For men, they counted waist sizes of 36.9 inches or less as being OK fat wise; 37.0 inches to 40.0 inches as being overweight (somewhat to definitely too fat but not dreadfully so); & 40.1 or more as obese ( really fat.)
For women these they counted waist sizes of 31.4 inches or less as being OK fat wise; 31.5 inches to 34.5 inches as being overweight (somewhat to definitely too fat but not dreadfully so); & 34.6 inches or more as obese ( really fat.)
Other researchers have made similar findings; & the consensus is that in men, it’s important to keep your waist size below 40 inches and below 35 inches in women. And as we’ve seen 36 inches or a bit less in men is better and 31 inches or a bit less in women is better also.
The reason is pretty clear, people who eat the things that cause problems in all the other indicators except smoking and who don’t exercise will virtually all be too fat. In addition, being too fat directly and separately causes high blood pressure.
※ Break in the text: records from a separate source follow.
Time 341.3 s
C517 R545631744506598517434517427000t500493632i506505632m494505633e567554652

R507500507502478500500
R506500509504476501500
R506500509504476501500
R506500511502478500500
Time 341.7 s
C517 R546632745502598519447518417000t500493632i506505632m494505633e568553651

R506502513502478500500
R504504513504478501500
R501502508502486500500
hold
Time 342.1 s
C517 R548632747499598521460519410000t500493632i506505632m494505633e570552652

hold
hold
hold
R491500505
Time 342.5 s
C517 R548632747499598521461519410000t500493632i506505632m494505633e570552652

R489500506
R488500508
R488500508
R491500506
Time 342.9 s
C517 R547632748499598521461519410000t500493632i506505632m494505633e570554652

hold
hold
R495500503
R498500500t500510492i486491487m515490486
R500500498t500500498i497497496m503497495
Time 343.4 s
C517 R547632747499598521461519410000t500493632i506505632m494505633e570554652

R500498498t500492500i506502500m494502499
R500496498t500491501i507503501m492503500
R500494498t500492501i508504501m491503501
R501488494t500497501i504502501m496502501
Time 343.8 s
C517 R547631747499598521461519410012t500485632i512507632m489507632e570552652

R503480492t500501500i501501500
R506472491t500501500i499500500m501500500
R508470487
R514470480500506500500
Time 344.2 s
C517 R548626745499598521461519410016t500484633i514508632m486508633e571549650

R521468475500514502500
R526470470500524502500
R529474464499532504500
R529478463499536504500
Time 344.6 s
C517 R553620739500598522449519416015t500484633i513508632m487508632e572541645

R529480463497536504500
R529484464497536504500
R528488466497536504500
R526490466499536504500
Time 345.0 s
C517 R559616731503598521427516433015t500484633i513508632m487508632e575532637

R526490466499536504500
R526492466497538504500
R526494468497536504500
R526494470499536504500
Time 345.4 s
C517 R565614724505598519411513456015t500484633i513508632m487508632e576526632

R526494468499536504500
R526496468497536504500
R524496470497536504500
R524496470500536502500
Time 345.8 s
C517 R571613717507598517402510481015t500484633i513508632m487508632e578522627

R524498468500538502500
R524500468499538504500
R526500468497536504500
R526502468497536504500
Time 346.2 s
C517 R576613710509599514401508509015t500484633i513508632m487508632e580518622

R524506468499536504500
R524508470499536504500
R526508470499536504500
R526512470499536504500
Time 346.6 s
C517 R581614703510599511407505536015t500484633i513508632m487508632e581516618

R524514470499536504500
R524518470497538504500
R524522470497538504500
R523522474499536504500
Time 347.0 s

Fat loss and the lifestyle that creates it and sustains it, have been shown to improve virtually all the other heart attack risk factors except smoking.
So, if you are fatter than you should be, if you lose that fat – and do so largely by eating much better and exercising, your heart attack risk will go down a lot. And, it will go down as well if you also lose a bit more fat with some kind of sustainable calorie restriction.